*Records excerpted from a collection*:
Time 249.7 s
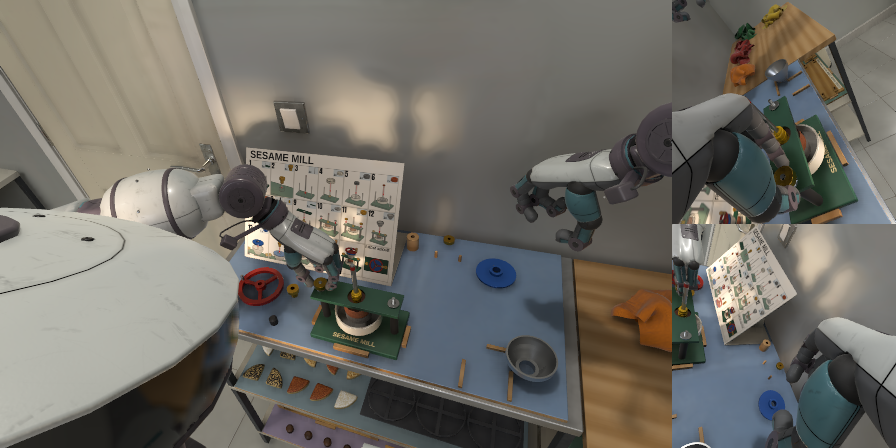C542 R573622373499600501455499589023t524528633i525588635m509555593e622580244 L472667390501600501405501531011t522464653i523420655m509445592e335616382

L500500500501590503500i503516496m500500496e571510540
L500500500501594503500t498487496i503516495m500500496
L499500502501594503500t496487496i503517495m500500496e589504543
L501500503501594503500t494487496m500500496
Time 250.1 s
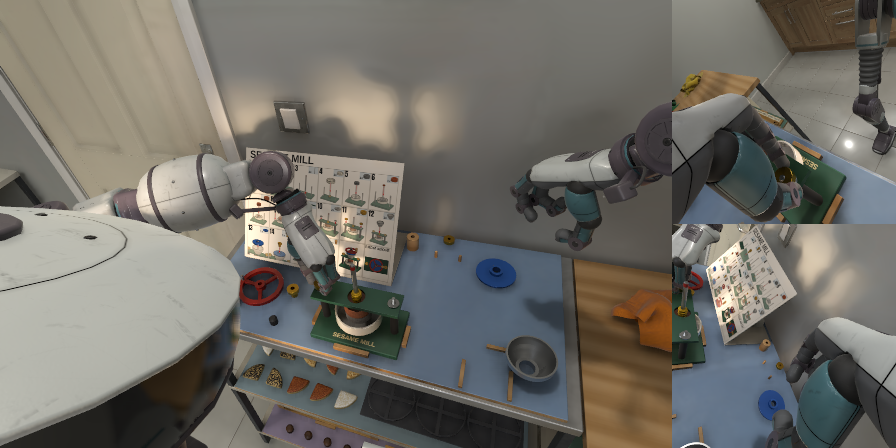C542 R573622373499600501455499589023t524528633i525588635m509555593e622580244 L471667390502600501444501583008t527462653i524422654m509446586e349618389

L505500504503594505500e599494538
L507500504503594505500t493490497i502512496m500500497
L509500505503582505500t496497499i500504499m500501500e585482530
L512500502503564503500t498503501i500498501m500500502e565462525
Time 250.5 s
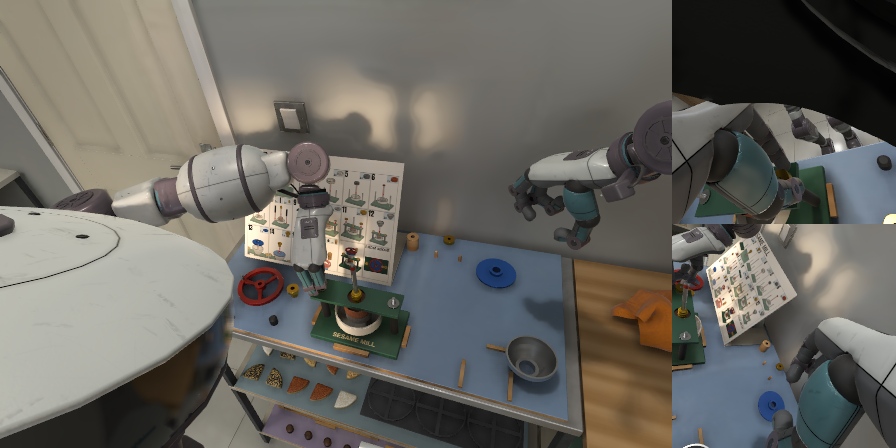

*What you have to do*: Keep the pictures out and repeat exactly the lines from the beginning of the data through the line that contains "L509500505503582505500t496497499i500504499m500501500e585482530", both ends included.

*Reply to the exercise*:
Time 249.7 s
C542 R573622373499600501455499589023t524528633i525588635m509555593e622580244 L472667390501600501405501531011t522464653i523420655m509445592e335616382

L500500500501590503500i503516496m500500496e571510540
L500500500501594503500t498487496i503516495m500500496
L499500502501594503500t496487496i503517495m500500496e589504543
L501500503501594503500t494487496m500500496
Time 250.1 s
C542 R573622373499600501455499589023t524528633i525588635m509555593e622580244 L471667390502600501444501583008t527462653i524422654m509446586e349618389

L505500504503594505500e599494538
L507500504503594505500t493490497i502512496m500500497
L509500505503582505500t496497499i500504499m500501500e585482530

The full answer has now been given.